Deborah, Dowager Duchess of Devonshire, who has died aged 94, was for more than half a century the chatelaine of Chatsworth House, the great stately home and estate in Derbyshire. In that time she did much to promote it as a favourite public destination. But she started out as the youngest of the Mitford sisters the country chick of that sophisticated brood, the extraordinary offspring of Lord Redesdale and his wife, Sydney. Although sister Nancy's claim that Debo could imitate a hen expelling an egg might have been a joke, Debo did drive the cart delivering the Mitford henhouse eggs to the station. While Nancy, Diana, Unity and Decca pursued literature, fascism, Hitler and socialism, Debo's best friend in childhood was the family's old groom, Hooper, "the human end of the horses; the stables were my heaven".

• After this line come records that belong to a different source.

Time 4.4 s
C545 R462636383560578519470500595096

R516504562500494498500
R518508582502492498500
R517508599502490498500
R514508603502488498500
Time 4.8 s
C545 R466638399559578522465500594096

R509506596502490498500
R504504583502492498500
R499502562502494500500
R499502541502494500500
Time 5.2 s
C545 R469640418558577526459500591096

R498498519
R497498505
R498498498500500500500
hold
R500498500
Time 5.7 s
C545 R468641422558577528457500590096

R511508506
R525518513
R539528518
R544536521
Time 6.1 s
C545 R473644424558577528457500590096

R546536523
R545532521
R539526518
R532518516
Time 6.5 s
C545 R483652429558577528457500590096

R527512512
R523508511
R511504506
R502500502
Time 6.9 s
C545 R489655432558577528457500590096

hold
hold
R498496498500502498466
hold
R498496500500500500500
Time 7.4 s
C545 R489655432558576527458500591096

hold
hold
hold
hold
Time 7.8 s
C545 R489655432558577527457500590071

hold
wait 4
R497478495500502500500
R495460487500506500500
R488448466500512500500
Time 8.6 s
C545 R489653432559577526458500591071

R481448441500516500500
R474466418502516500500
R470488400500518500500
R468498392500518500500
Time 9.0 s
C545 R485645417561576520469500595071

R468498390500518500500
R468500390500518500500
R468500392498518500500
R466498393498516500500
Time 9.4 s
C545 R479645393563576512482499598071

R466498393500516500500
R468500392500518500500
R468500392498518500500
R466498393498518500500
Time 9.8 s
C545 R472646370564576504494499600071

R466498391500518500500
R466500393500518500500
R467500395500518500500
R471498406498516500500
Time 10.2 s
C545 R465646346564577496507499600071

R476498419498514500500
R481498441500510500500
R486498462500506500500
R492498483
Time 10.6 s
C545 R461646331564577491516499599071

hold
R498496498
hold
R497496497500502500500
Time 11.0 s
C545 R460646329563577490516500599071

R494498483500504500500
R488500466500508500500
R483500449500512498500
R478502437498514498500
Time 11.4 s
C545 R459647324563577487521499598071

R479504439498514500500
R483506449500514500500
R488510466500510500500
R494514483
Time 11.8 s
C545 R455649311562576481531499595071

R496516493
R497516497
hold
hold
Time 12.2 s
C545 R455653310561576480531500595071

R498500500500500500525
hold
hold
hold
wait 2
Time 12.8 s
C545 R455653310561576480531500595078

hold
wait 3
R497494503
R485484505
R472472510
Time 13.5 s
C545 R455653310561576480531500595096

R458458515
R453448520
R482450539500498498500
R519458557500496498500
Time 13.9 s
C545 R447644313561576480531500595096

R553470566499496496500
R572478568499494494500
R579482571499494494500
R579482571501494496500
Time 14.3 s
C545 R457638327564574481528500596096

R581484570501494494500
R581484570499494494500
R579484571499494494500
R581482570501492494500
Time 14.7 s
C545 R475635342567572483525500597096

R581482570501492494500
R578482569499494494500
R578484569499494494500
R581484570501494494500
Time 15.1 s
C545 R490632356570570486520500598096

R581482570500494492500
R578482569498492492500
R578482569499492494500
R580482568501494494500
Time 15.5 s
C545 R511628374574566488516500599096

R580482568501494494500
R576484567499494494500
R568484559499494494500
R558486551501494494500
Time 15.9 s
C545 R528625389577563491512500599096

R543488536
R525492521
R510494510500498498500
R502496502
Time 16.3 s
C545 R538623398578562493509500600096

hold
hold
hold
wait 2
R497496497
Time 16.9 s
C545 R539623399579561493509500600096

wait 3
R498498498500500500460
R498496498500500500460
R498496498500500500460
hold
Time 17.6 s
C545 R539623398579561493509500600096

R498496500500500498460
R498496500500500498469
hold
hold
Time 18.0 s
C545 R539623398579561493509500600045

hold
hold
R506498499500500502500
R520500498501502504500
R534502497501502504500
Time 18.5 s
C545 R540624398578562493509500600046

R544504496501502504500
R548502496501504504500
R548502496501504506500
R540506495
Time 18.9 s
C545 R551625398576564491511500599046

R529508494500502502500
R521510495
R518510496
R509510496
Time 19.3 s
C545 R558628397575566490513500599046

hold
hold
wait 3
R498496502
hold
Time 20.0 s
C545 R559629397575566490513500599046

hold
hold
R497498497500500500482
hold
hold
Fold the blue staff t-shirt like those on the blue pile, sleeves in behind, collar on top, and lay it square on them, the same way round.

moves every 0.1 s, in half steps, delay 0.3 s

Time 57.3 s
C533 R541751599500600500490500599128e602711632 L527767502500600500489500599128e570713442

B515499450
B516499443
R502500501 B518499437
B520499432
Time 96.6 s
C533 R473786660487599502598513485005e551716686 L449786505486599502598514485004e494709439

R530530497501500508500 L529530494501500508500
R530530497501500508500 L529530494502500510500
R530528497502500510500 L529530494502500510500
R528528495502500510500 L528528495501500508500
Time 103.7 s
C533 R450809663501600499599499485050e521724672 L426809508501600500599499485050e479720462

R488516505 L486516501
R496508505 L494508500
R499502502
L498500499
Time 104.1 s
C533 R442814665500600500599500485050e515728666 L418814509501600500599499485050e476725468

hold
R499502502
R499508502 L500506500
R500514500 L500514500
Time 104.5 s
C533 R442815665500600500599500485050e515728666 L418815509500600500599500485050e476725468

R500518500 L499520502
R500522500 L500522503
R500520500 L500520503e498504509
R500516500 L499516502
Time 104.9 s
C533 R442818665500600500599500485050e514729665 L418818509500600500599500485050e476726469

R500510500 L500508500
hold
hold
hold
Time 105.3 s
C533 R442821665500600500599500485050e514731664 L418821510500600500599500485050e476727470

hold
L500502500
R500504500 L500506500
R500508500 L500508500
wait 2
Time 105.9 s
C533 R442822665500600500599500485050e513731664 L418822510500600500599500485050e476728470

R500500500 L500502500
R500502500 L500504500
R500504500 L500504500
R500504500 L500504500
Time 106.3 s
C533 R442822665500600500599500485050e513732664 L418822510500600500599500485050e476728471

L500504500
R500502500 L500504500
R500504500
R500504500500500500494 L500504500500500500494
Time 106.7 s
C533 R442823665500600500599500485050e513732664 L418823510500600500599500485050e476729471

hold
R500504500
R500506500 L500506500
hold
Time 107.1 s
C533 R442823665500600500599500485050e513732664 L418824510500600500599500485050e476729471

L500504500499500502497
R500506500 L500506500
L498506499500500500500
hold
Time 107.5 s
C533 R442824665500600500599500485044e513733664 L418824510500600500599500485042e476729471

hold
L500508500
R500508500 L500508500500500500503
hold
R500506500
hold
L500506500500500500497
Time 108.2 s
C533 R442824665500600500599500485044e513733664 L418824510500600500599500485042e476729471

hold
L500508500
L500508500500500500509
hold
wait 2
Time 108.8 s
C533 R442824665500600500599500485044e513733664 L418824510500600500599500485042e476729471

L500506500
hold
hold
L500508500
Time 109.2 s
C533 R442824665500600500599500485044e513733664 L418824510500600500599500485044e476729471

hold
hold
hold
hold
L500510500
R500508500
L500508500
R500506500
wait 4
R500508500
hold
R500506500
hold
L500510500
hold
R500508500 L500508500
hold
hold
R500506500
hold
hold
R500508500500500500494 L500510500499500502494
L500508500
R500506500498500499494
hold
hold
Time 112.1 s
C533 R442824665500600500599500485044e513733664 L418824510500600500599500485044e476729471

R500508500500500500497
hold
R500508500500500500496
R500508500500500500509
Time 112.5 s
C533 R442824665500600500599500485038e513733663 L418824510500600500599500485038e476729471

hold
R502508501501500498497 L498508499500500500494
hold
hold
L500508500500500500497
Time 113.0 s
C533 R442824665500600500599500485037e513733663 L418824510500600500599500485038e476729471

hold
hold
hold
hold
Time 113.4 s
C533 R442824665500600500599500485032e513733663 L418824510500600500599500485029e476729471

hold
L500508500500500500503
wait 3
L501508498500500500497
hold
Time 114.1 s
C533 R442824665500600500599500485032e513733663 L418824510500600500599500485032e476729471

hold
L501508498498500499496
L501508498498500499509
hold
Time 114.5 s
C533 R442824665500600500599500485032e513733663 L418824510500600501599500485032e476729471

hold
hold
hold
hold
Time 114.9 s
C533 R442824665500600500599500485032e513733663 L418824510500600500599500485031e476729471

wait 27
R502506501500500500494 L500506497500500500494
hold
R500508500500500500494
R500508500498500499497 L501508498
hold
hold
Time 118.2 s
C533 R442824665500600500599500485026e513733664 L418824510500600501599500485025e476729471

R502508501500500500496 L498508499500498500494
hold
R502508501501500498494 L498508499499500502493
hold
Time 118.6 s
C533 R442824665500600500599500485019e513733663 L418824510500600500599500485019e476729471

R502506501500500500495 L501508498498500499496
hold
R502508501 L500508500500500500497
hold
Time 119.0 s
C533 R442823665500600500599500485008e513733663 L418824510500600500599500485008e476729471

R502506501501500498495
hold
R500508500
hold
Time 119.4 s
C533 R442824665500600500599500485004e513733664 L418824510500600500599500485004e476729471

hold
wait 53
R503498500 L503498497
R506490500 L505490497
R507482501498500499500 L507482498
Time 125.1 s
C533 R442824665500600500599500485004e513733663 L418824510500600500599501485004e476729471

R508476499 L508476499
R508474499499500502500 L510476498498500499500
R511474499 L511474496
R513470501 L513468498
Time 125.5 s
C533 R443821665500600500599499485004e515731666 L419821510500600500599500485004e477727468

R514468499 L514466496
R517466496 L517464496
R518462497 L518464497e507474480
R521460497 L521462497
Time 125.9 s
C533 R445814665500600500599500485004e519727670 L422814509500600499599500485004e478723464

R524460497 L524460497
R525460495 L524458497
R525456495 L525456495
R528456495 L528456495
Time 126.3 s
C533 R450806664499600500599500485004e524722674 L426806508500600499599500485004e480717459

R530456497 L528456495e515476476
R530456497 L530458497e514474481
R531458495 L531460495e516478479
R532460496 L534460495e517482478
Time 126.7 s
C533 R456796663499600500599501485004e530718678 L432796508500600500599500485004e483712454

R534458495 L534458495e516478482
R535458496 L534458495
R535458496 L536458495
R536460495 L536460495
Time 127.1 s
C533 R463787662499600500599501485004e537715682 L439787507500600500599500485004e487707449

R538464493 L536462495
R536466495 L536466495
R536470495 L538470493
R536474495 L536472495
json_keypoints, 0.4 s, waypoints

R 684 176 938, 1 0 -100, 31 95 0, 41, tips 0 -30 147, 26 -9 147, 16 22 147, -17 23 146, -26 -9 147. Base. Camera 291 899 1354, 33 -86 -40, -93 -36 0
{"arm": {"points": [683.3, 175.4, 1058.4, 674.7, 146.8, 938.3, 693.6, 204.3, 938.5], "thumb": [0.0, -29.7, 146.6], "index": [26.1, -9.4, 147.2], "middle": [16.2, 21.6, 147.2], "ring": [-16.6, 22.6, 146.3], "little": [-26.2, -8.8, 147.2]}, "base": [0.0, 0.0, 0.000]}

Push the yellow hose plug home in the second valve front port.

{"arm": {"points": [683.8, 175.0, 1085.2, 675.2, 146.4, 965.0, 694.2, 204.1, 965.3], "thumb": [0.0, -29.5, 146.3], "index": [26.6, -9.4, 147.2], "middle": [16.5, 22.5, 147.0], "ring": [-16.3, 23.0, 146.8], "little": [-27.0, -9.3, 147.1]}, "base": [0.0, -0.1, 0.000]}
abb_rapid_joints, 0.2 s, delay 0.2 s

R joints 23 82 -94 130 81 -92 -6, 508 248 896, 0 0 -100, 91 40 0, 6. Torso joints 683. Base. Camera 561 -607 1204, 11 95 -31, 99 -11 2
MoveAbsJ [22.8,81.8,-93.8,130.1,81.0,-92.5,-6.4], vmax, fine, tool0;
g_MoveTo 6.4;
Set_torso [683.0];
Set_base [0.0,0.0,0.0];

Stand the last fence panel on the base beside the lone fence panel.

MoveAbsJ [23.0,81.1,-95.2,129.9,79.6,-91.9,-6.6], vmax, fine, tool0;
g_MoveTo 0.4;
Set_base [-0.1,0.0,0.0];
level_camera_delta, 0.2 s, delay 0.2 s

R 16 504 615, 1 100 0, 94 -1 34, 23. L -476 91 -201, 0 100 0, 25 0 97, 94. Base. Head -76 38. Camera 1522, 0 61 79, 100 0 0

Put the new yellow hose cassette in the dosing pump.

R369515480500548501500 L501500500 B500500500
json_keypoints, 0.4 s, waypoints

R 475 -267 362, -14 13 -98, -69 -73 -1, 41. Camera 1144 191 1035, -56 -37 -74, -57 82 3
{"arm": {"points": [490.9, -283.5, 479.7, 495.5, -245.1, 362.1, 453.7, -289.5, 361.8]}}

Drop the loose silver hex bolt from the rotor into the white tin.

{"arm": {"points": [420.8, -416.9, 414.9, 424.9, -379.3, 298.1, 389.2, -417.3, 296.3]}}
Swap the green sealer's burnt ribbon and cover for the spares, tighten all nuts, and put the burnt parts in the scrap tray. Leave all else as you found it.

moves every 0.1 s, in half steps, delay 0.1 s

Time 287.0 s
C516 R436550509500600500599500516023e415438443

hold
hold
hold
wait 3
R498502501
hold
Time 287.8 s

She was born at Asthall Manor, Oxfordshire, but equine bliss ended at 16 when the Mitfords sold their next country house: at 17, Debo's closest sibling, Jessica "Decca" eloped without a word, a letdown slightly ameliorated by the £1,000 libel settlement the Daily Express paid Debo for wrongly naming her as the runaway, which she squandered on a fur coat. She came out as a debutante in 1938 at a ball given by her doting father at the Mitfords' London house, and enjoyed the last real season before the second world war. Unity, the Hitler groupie, wrote from Germany: "Swyne [a Debo nickname] seems to be having a wonderful time who will the romance be with?"
Continue reading...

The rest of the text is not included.